Le document commence par un plan d’ensemble qui montre la puissance maritime française au cœur d’une colonie sur un fond sonore de musique militaire et les drapeaux français. La République est célébrée autour de Daladier qui arrive en présence de l’autorité tunisienne. Ce voyage est entouré d’une campagne de propagande avec ce film, des affiches et le relais des journaux.
On insiste sur les contradictions sur les valeurs républicaines : le droit des peuples à disposer d’eux-mêmes bafoué, l’égalité non respectée, la mise sous tutelle décrétée par la métropole.
L’affiche sur le recrutement des troupes coloniales : elle montre la « mission civilisatrice » de la France, la présence militaire, et la réalité des différents statuts, particulièrement lisibles, qui illustre une phrase de Jules Ferry alors président du Conseil en 1885 : « il y a pour les races supérieures un droit parce qu’il y a un devoir pour elle, celui de civiliser les races inférieures. »
Le temps 2 qui dure deux heures
La tentative de réactiver la puissance française par l’Empire après 1945 et son échec. On se demandera dans quelle mesure, la République a-t-elle réussi à gouverner les esprits dans le contexte de décolonisation.
On procède à une activité par groupes en autonomie avec plusieurs films sur trois périodes :
1944-1954 ; 1954-1960 puis 1960-1962.
Un tableau qui est à remplir avec des citations, des captures d’écran, des images, ressemble à celui du temps 1 mais deux colonnes sont ajoutées : une sur le contexte précis et une autre sur les valeurs républicaines (la différence entre le discours officiel et la réalité).
On montre l’évolution des moyens de communication en une vingtaine d’années, le passage de la propagande à la communication, quels médias sont alors devenus dominants et quels changements sont apportés dans la communication d’un gouvernement démocratique et républicain.

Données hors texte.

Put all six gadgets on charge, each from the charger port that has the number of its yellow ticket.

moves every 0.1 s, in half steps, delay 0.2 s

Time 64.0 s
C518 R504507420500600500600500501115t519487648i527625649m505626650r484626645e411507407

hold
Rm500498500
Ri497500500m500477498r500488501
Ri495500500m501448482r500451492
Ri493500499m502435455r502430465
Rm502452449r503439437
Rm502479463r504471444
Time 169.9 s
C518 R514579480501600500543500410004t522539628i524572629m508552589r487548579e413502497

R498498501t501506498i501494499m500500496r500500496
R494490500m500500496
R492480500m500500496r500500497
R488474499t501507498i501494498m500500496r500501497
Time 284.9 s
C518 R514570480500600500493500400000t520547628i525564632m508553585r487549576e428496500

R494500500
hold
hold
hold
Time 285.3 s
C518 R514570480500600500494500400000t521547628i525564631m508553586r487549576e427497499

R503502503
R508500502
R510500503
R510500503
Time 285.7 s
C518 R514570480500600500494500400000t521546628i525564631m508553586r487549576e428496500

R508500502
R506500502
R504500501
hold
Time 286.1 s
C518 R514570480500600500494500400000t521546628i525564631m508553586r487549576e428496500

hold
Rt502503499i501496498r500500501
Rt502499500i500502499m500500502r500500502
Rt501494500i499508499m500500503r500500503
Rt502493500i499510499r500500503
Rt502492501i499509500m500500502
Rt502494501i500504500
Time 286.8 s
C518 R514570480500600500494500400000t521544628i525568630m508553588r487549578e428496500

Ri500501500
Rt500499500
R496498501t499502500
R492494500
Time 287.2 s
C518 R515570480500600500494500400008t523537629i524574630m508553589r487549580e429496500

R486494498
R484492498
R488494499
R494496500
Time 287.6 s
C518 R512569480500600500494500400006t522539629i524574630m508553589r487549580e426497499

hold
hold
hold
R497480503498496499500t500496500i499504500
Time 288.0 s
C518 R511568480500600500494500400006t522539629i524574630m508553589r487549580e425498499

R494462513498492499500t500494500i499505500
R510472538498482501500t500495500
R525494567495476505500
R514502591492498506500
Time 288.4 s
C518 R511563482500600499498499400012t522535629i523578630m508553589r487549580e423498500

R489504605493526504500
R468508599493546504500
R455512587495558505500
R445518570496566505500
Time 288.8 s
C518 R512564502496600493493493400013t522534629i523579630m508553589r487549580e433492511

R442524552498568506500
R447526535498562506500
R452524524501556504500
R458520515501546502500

La propagande est née du processus démocratique en temps de guerre et non par les États totalitaires. Dans les années 50, on passe à la notion de communication. La production des images de masse permet aux populations de vivre les grands événements dans les salles de cinéma, puis au niveau familial avec l’arrivée de la télévision dans les foyers. L’image devient indispensable pour faire passer un discours officiel. Michel Winock déclare que pour le général de Gaulle, la radio et la TV doivent être LA voix de la France. L’ORTF est contrôlée par le pouvoir politique. Les émissions proposées doivent être pédagogiques. Les journaux sont surveillés dans un contexte de guerre froide. Étroitement cadrés par le pouvoir, les journalistes sont chargés de filtrer les informations.
Premier groupe
Document 1 : Reportage sur les débuts de la guerre d’Indochine, fait le 25 décembre 1946 sur l’initiative du ministre de la France d’outremer. Le but est de voir la situation d’Hanoï un mois après le déclenchement de l’insurrection du Viet Minh. Ce document sera diffusé par les actualités cinématographiques, le 16 janvier suivant. On voit la différence de point de vue entre les militaires et les politiques à un moment où les Républicains envisagent de négocier.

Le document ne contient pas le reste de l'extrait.